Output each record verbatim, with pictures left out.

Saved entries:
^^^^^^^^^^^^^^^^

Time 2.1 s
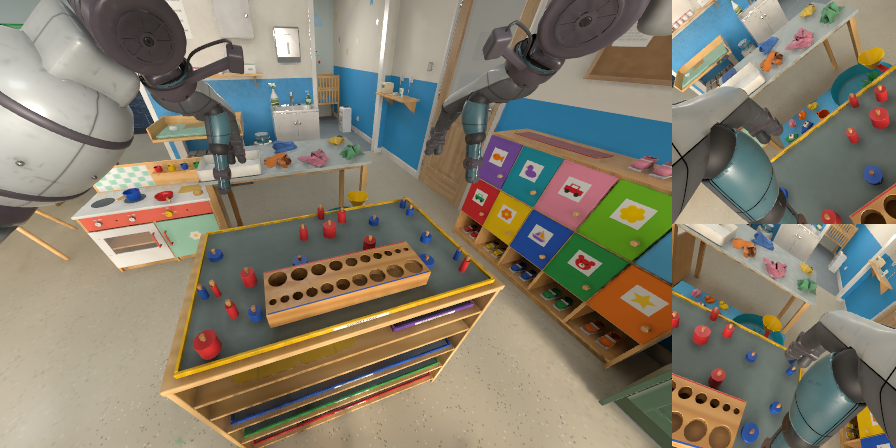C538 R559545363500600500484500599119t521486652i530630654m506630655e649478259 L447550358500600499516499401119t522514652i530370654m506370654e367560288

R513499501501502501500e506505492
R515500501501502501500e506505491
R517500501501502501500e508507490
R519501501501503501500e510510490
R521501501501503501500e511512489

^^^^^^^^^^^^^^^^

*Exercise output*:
Time 2.1 s
C538 R559545363500600500484500599119t521486652i530630654m506630655e649478259 L447550358500600499516499401119t522514652i530370654m506370654e367560288

R513499501501502501500e506505492
R515500501501502501500e506505491
R517500501501502501500e508507490
R519501501501503501500e510510490
R521501501501503501500e511512489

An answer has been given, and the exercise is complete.